研究課題
基盤研究(B)
酸性土壌における作物生育阻害の主要因子は、アルミニウム(Al)イオンであり、Alによる生育阻害機構やAl耐性機構の解明は、Al耐性作物の創出に必要な基礎研究である。本研究では、細胞伸長や根の生育に必要な糖に着目して、これらの機構を解析した。1.Alの糖吸収や糖代謝への影響:タバコ培養細胞において、Alは糖の吸収を阻害し、同時に細胞内の遊離糖の消費を促進した。これらが原因で、細胞内の浸透濃度が低下し、水吸収が阻害され、細胞伸長が阻害される可能性がある。2.根におけるAlストレスが光合成産物の転流に与える影響:根をAlに暴露すると光合成産物の転流量が増加した。
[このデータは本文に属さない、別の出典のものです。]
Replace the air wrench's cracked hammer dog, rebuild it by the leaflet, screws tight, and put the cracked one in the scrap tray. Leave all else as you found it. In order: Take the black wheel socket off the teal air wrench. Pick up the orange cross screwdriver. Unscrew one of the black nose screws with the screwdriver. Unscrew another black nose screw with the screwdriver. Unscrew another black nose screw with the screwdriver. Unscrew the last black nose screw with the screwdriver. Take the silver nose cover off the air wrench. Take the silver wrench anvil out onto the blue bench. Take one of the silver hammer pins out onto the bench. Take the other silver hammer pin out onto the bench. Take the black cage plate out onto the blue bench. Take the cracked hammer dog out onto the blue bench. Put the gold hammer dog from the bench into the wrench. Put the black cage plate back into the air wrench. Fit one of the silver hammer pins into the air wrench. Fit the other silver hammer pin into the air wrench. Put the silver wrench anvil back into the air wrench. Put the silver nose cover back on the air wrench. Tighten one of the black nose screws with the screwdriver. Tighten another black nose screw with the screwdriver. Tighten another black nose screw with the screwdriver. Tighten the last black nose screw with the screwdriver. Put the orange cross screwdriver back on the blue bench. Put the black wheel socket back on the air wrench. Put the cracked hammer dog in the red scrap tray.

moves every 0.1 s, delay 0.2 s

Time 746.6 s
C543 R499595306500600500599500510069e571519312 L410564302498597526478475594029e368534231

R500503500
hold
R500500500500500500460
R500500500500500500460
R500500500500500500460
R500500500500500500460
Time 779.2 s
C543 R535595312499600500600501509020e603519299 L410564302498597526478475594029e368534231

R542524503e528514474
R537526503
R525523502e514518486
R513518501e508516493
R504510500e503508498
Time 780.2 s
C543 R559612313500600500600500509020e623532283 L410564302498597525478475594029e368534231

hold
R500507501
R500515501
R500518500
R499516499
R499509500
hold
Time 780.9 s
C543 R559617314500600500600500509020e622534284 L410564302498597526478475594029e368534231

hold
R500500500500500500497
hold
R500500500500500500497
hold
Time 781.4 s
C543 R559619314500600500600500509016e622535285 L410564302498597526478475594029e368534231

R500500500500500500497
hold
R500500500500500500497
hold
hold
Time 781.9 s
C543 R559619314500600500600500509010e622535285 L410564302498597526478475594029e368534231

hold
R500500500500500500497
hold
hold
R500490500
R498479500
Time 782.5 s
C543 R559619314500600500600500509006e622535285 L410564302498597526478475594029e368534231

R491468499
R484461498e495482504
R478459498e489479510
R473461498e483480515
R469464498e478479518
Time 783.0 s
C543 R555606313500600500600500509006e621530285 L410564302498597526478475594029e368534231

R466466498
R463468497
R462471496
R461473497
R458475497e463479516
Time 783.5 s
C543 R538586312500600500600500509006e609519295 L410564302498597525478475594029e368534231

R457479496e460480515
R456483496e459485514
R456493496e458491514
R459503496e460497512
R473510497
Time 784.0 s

3.Alによる細胞死誘発機構:タバコ培養細胞において、Alストレスと糖欠乏ストレスとは異なり、共に遊離糖含量を低下させるが、活性酸素種の誘発はAlに特異的であること、Alによる細胞死のプロセスに、液胞の崩壊と、細胞質のカルシウム(Ca)イオン濃度の変動が含まれることを見出した。4.Alに応答した有機酸放出に関する研究:コムギに見られるAlで活性化されるリンゴ酸放出の生理学的意味として、根圏のAlを無毒化するだけでなく、根の生育能の維持に必要であることを見出した。Al活性型のリンゴ酸輸送体は、ALMTl遺伝子にコードされているが、ALMTl遺伝子上流域に、発現制御に関わる重複配列を見出した。ALMTlタンパク質の膜配向性を明らかにした。5.イネの発芽に見られるAl耐性形質の遺伝学的解析:発芽期にAl高感受性を示すイネ変異系統を選抜し、矮性形質と連鎖している可能性を示した。以上、本研究によって、これまでに報告のないAlのエネルギー代謝への影響を見出した。今後は、その詳細について分子や遺伝子レベルで解析し、Al耐性をサポートする有機酸の代謝制御や、発芽における糖の分解や供給におけるAlの関わりを解明したいと考えている。